First, you ensure that the mysql_servers and mysql_replication_hostgroups tables are clean for your config. The mysql_servers table contains entries for all the backend endpoints that are to be proxied by ProxySQL. The mysql_replication_hostgroups table contains the configuration for automatic identification and segregation of read-only endpoints.

Before version 2, ProxySQL checked for the “read_only” variable to determine reader endpoints from writer endpoints, whereas Amazon Aurora bases its definition of readers versus writers based on the “innodb_read_only” variable. ProxySQL version 2.0 has added support for custom specification for variable definition using the check_type column on the mysql_replication_hotgroups table.

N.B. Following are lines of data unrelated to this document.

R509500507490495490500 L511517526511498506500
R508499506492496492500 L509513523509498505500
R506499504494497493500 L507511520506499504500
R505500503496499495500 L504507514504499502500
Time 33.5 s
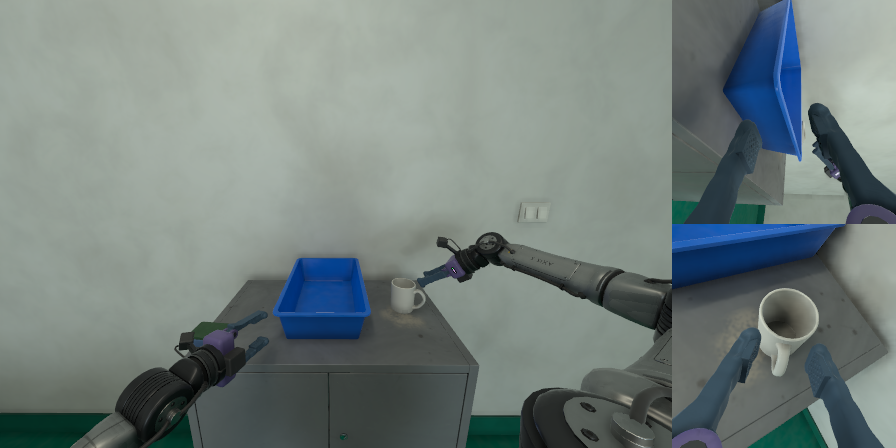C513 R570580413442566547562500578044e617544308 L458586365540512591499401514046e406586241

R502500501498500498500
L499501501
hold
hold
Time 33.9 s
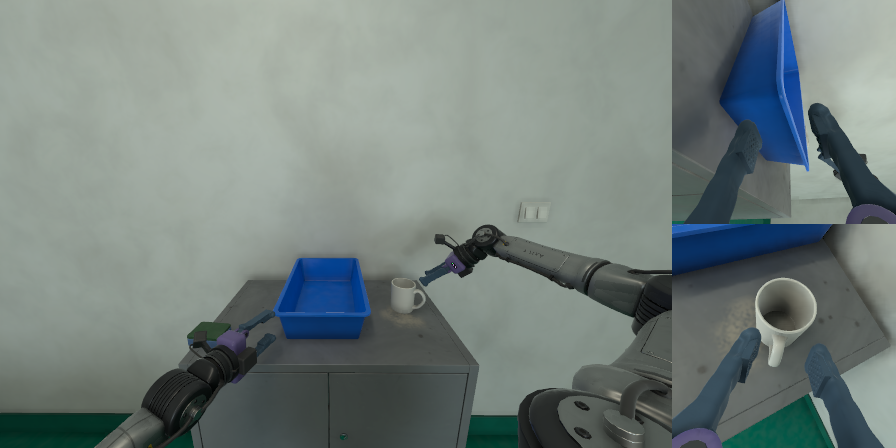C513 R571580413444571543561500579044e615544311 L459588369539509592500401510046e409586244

delete from mysql_servers where hostgroup_id in (10,20);
delete from mysql_replication_hostgroups where writer_hostgroup=10;

Next, you configure your endpoints in the mysql_servers table:

INSERT INTO mysql_servers (hostname,hostgroup_id,port,weight,max_connections) VALUES ('${ClusterEndpoint}',10,3306,1000,2000);
INSERT INTO mysql_servers (hostname,hostgroup_id,port,weight,max_connections) VALUES ('${ReaderEndpoint}',20,3306,1000,2000);

Then, you configure the mysql_replication_hostgroups table to define the writer and reader host groups using the check_type value of “innodb_read_only”:

INSERT INTO mysql_replication_hostgroups (writer_hostgroup,reader_hostgroup,comment,check_type) VALUES (10,20,'aws-aurora','innodb_read_only');

Here, you write the configuration back to the disk so that it persists if the ProxySQL service is restarted:

LOAD MYSQL SERVERS TO RUNTIME; SAVE MYSQL SERVERS TO DISK;

Next, you ensure that the mysql_query_rules table is clean for your config:

delete from mysql_query_rules where rule_id in (50,51);

Then, you define the query routing rules for your needs. You can define your rules to support a variety of use cases including sharding, digest-based, or read/write split-based. This example shows a basic read/write split scenario configuration:

INSERT INTO mysql_query_rules (rule_id,active,match_digest,destination_hostgroup,apply) VALUES (50,1,'^SELECT.*FOR UPDATE$',10,1), (51,1,'^SELECT',20,1);

The previous two rules configure for all write traffic to go into the writer host group and all the read traffic to go to the reader.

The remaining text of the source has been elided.